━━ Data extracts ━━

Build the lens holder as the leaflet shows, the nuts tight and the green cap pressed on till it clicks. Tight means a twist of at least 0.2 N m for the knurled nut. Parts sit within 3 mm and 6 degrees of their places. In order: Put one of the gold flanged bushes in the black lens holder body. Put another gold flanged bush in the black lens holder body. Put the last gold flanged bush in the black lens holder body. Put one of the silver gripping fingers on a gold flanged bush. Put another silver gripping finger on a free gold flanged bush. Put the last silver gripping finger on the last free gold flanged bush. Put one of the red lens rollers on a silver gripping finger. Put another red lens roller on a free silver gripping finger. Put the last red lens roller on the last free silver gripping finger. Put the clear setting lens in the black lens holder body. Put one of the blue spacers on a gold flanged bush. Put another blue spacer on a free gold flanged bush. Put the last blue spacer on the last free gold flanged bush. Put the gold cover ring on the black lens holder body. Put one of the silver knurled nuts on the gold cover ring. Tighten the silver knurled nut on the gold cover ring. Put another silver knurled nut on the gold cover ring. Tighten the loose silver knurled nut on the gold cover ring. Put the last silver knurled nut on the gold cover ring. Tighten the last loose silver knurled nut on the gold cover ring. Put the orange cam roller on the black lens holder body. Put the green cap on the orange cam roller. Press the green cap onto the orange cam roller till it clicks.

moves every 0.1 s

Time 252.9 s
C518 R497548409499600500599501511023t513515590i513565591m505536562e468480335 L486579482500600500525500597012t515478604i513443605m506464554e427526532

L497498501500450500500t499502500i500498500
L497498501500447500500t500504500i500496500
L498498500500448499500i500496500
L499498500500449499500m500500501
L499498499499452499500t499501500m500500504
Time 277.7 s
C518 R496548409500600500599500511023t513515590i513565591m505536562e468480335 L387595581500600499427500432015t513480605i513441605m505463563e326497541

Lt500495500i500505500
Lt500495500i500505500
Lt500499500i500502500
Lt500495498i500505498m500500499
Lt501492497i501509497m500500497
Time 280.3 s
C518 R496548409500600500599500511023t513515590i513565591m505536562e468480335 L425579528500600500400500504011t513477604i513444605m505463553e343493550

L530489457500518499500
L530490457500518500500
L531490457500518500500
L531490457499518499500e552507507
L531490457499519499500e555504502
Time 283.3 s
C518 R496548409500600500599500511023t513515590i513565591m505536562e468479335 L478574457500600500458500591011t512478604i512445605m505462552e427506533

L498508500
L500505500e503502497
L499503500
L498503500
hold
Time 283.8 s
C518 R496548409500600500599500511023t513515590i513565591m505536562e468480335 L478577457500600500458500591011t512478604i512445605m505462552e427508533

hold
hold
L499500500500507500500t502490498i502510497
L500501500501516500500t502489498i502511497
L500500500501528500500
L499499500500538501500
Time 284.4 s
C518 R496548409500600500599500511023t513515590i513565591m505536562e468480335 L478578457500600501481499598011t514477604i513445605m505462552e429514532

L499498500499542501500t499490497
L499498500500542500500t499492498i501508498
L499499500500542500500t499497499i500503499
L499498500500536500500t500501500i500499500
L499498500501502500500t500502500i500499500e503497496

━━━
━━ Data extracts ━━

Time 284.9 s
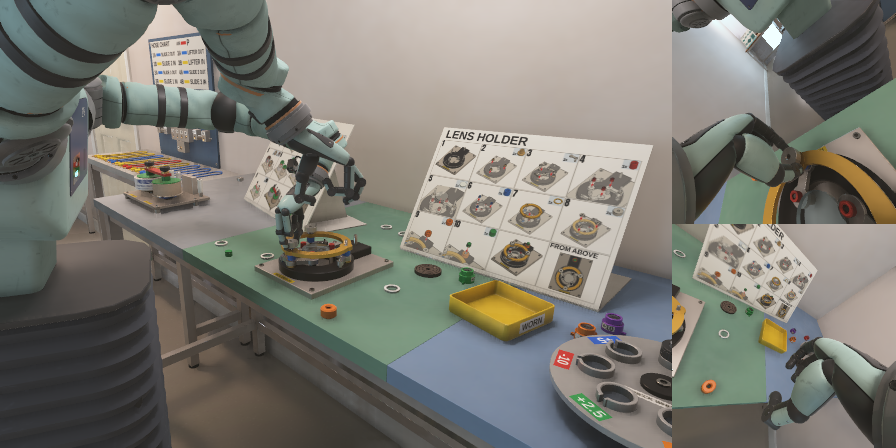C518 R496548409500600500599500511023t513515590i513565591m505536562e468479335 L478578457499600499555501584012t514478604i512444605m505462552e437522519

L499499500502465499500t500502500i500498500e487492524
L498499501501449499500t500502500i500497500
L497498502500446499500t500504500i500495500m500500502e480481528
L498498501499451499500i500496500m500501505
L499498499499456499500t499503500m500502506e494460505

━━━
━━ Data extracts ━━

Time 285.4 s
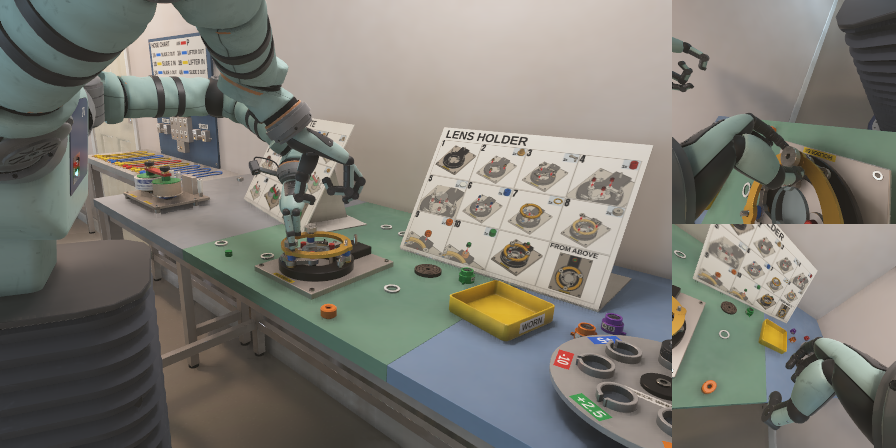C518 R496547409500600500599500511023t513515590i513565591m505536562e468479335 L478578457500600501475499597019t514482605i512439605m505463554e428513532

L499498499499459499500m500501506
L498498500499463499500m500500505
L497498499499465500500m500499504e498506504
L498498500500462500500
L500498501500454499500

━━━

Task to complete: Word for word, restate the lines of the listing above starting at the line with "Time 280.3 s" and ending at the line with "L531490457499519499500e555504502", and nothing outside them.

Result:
Time 280.3 s
C518 R496548409500600500599500511023t513515590i513565591m505536562e468480335 L425579528500600500400500504011t513477604i513444605m505463553e343493550

L530489457500518499500
L530490457500518500500
L531490457500518500500
L531490457499518499500e552507507
L531490457499519499500e555504502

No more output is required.